Côté robot, même constat. Le rouleau serpillère se retire aisément pour un petit passage en machine. Quant à la double brosse principale, elle s’est systématiquement débarrassée des cheveux longs pour rester propre comme au premier jour. J’ai du simplement surveiller l’encrassement du filtre du collecteur de poussière et nettoyer de temps en temps sous l’eau du robinet, le collecteur d’eau sale que le robot ne parvient pas toujours à correctement purger.


Un petit mot aussi sur les accessoires. Vous l’aurez remarqué, le nom de cet aspirateur robot est pourvu de la mention « Complete ». Cela signifie que la marque fournit tout le nécessaire pour assurer son fonctionnement sur une longue durée.
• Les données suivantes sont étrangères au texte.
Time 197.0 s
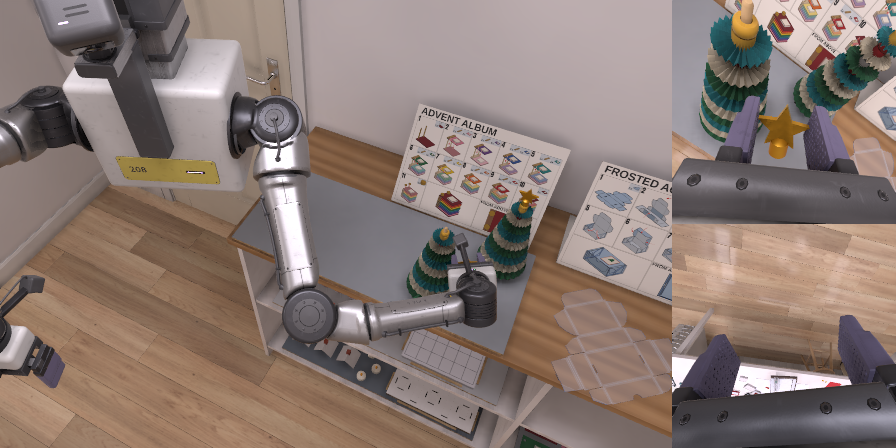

J’ai donc trouvé dans le carton trois sacs à poussière supplémentaires (un sac est déjà installé dans la station), deux brossettes de remplacement, trois rouleaux serpillère, un jeu de deux brosses principales, deux filtres pour le collecteur de poussière, un bidon de 1 litre de détergent classique et un flacon de détergent pour le nettoyage des zones pour animaux domestiques de 200 ml. Bref, de quoi être tranquille pendant au moins un an. Une belle idée que la concurrence, parfois très pingre de ce côté-là avec même pas un flacon de détergent fourni (Roborock, si tu nous lis…), devrait suivre.
Conclusion
Points forts
- Aspiration exceptionnelle
- Lavage des sols très efficace
- Entretien facile et peu fréquent
- Quantité de consommables fournis
Points faibles
- Lavage des coins et des bords approximatif
- Bruit en fonctionnement
- Mode CleanGenius perfectible
- Gouttes d’eau au sol après le lavage
- Bruit de la station
Note de la rédaction
Le Mova Z60 Ultra Roller Complete signe presque un sans-faute. La marque maîtrise l’aspiration, aussi bien sur sols durs que sur tapis et moquettes. La puissance revendiquée du moteur s’allie parfaitement aux performances de la brosse principale pour tout engloutir sans broncher. Quant au lavage, j’ai également apprécié l’efficacité de la technique du rouleau qui se révèle toujours pertinente et, de mon point de vue, supérieure face aux patins ou aux serpillères vibrantes. Les sols restent propres, les tâches incrustées disparaissent et la surface ne colle pas sous les semelles après séchage. Néanmoins, Mova doit encore améliorer la technique. La disparition du petit patin rotatif sur le flanc représente une lourde perte pour le nettoyage des bords des murs, sous les bas de porte et des appareils électroménagers. Le rouleau fait ce qu’il peut en se décalant mais la technique présente des limites physiques qui l’empêchent de faire mieux. Quant au mode intelligent CleanGenius, il mérite lui aussi quelques ajustements. Le comportement du robot dans des situations complexes, devant une tache fraîche, m’a fait sourire mais perdre aussi beaucoup de temps. Enfin, les ingénieurs vont devoir aussi se pencher sur la dispersion de gouttes d’eau sur le sol. Un détail gênant, notamment pour ceux qui disposent d’un parquet en bois brut. Le Mova Z60 Ultra Roller Complete mérite toutefois sa place dans la catégorie haut de gamme et figure parmi les modèles les plus performants du moment. Sans oublier le petit plus qui fait plaisir : l’abondance de consommables fournis. De quoi garder l’esprit tranquille pendant un long moment.